Шубин сравнил бы его с торпедой. И в этом не было бы ничего обидного для Александра, потому что его командир говорил всегда ласково-уважительно: «умница торпеда»…
У товарищей лейтенанта Ластикова даже могло на первых порах сложиться впечатление, что он чуждается их общества. Это было, конечно, не так. Просто Александр спешил «вжиться» в шхеры, освоить их и понять, что было так важно для успешного выполнения его важной и срочной задачи.
Когда-то Шубин в сердцах назвал шхеры «шкатулкой с сюрпризами». Точнее не скажешь! Шхеры, если вдуматься в них, были не только пейзажем, фоном для действия. Они активно действовали сами по себе — то на стороне врага, то на нашей стороне. В 1944 году Шубин сумел совладать с ними и заставил служить себе (поправка к лоции!).

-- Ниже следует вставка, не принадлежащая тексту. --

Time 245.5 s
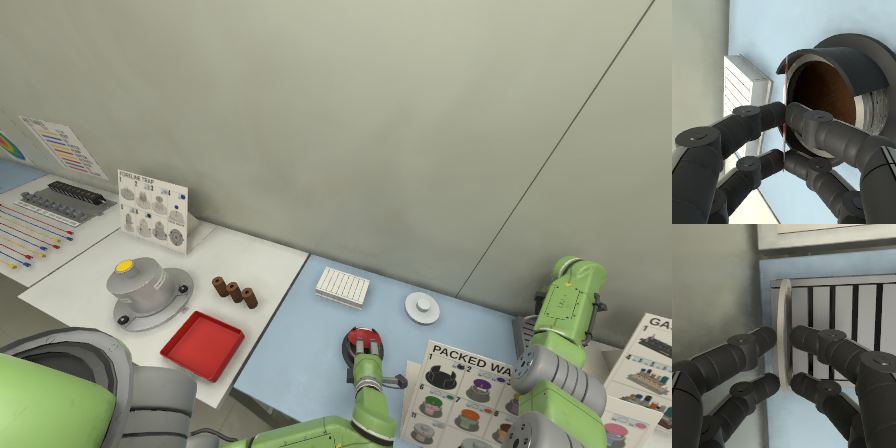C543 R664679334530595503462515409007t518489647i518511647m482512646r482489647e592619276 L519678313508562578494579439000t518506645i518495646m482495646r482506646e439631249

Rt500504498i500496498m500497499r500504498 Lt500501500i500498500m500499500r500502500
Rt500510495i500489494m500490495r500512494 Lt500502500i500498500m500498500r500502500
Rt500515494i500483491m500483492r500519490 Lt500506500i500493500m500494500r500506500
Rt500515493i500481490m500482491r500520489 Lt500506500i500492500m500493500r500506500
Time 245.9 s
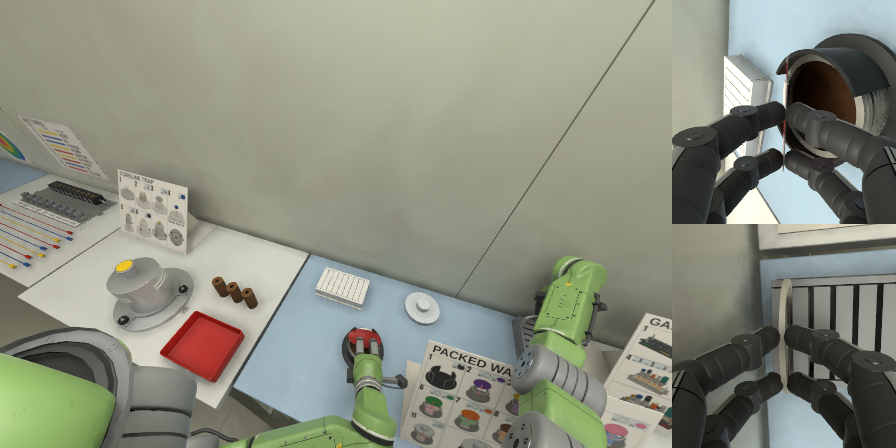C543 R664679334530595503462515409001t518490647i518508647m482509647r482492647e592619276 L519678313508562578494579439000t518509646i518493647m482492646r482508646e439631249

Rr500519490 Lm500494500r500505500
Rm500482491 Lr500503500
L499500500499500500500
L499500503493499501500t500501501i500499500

Сумеет ли сделать это он, Ластиков?
Любая особенность пейзажа могла дать неожиданно ключ к разгадке. Поэтому он рассматривал шхеры не как праздный турист, а как придирчивый и недоверчивый исследователь.
Особое внимание его привлекали, понятно, многочисленные острова.
Были здесь острова, заросшие лесом, конусообразные, как клумбы, обложенные в довершение сходства камешками по кругу. Были и почти безлесые, на диво обточенные гигантскими катками — ледниками. Такие обкатанные скалы называют «бараньими лбами».
Берег обрывался круто либо сбегал к воде большими каменными плитами, похожими на ступени.
Главной деталью пейзажа была, однако, вода. Она подчеркивала удивительное разнообразие шхер. Обрамляла картину и одновременно как бы дробила ее.
Шхеры были стереоскопичны! Только сейчас Александр понял это.
2
Однако не менее недоверчиво приглядывался он и к фауне шхер.
Уйма всякого разнообразного зверья развелось здесь после войны!
А быть может, оно все время было в шхерах, только попритихло, запряталось в укромные уголки? И вот скопом вышло из чащ, когда кончилась война.
Животные вели себя удивительно храбро. Казалось, Карельский перешеек превратился в один огромный заповедник.
Был тут один лось, по которому проверяли часы. Дважды в день он являлся на маленькую железнодорожную станцию в лесу, точно к приходу поезда. Пассажиры, подъезжая, высматривали его из окон: «Вот он! Мчится со всех ног! Услышал гудок!»
На станции поезд стоит три минуты. Угощение припасено заранее — лось популярен по обе стороны границы. И, кивая головой с ветвистыми рогами, он снисходительно принимает — иногда даже из рук — дань своему величаво царственному великолепию.
Александру рассказали также о зайце, который жил на одной заставе. То был добрый малый, судя по воспоминаниям, очень общительный и хлопотливый. Он поднимался раньше всех, вприскочку отправлялся на стрельбы с пограничниками, а когда они возвращались, озабоченно прыгал перед строем. Завтракал, обедал и ужинал вместе со всеми, спать устраивался в ногах на чьей-нибудь койке.